Under the proposal, CMS would amend the financial standards and quality reporting requirements in the Medicare Shared Savings Program. The agency estimates the proposed rule will increase participation in the Medicare Shared Savings Program by up to 20% next year, in part by taking into account beneficiaries seeking primary care through schools. nurse practitioners, physician assistants, and clinical nurse specialists.

“[The proposed rule] solve some problems that [the National Association of ACOs] has been advocating, including improvements to reporting quality, fairer benchmarking policies, a smooth transition to a new risk adjustment model, and enhanced payout retention for new ACOs transitioning to risk, helping ACOs serve high-cost beneficiaries and others,” said Clif Gaus, president and chief executive officer of the National Association of ACOs.

CMS also proposes a number of provisions designed to increase access to behavioral health care and enhance reimbursement for patients with chronic conditions. The agency will allow marriage and family therapists and mental health counselors to enroll in Medicare. The proposed rule would also increase payments for crisis care, substance use disorder treatment and psychotherapy.

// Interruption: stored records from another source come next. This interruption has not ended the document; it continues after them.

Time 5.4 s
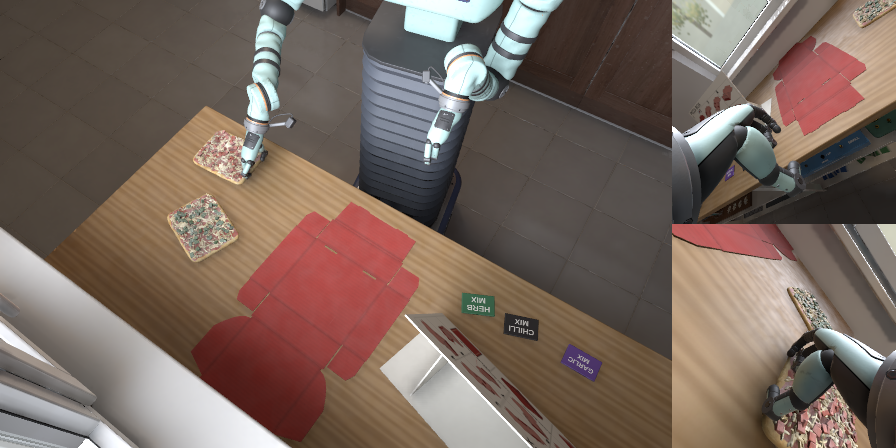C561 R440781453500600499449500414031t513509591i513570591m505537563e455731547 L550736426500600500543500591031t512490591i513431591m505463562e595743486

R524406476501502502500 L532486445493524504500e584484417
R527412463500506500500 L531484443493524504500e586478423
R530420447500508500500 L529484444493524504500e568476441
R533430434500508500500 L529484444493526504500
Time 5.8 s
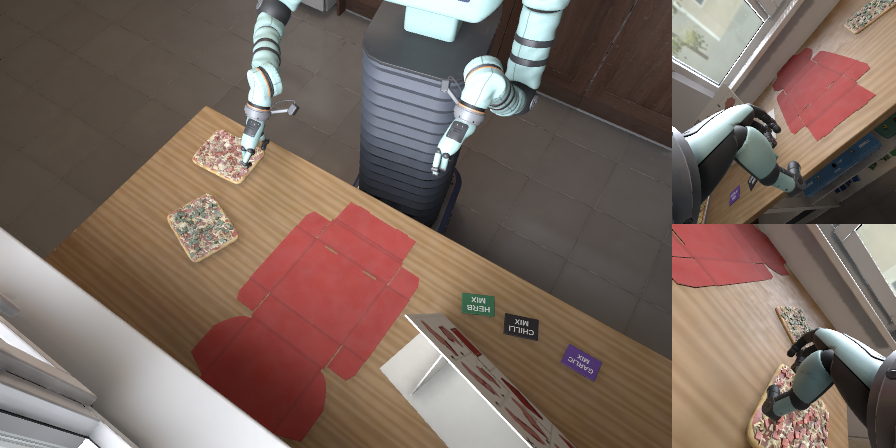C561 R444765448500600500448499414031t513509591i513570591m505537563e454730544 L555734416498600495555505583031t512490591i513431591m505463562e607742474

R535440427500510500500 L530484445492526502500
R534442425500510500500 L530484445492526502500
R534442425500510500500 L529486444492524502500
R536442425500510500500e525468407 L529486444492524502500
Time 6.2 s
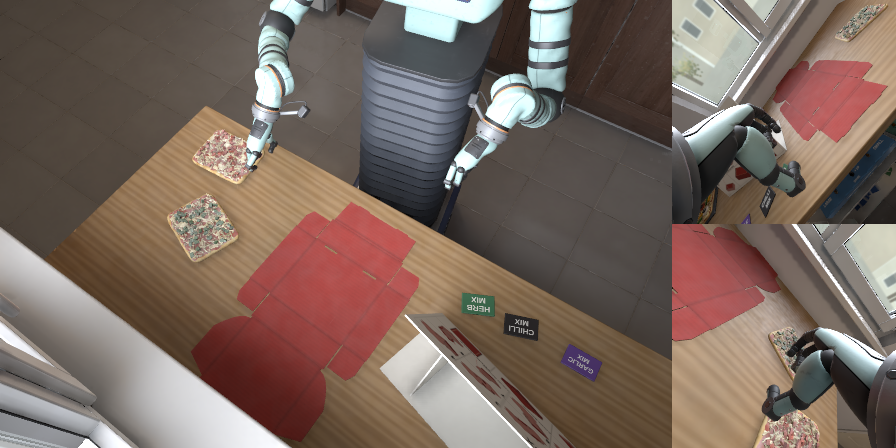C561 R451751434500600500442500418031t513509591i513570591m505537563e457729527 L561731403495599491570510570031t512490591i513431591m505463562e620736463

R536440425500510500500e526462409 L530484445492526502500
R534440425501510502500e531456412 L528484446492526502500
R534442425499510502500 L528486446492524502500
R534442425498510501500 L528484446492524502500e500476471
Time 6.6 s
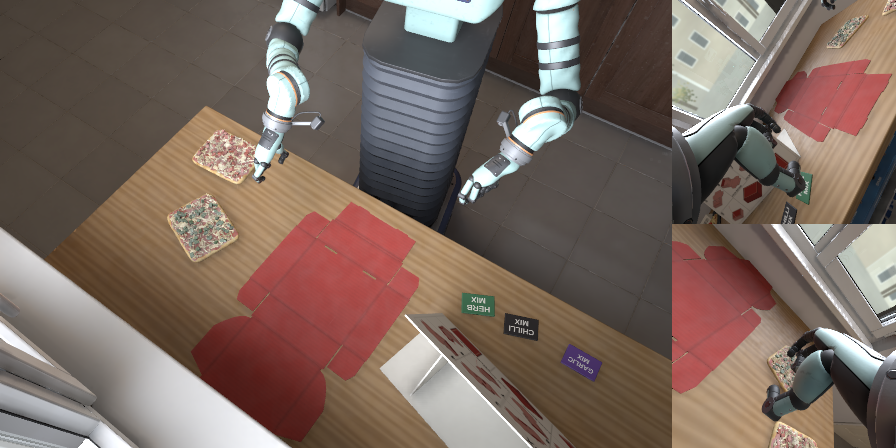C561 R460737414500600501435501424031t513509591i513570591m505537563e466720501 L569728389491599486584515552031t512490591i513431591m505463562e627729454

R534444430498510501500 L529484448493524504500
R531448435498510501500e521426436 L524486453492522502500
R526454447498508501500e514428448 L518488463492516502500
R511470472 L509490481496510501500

CMS proposed extending a model designed to enhance care for patients with diabetes under Medicare in underserved communities. The agency will provide an additional payment that it says will better recognize resources related to clinic visits for complex patients.

In addition, the agency will pay for caregiver training to assist patients with certain illnesses and introduce new reimbursement mechanisms for community health and group care workers, along with payment money for navigation services for cancer patients.

The comments are due on September 11. The final rule is expected later this fall.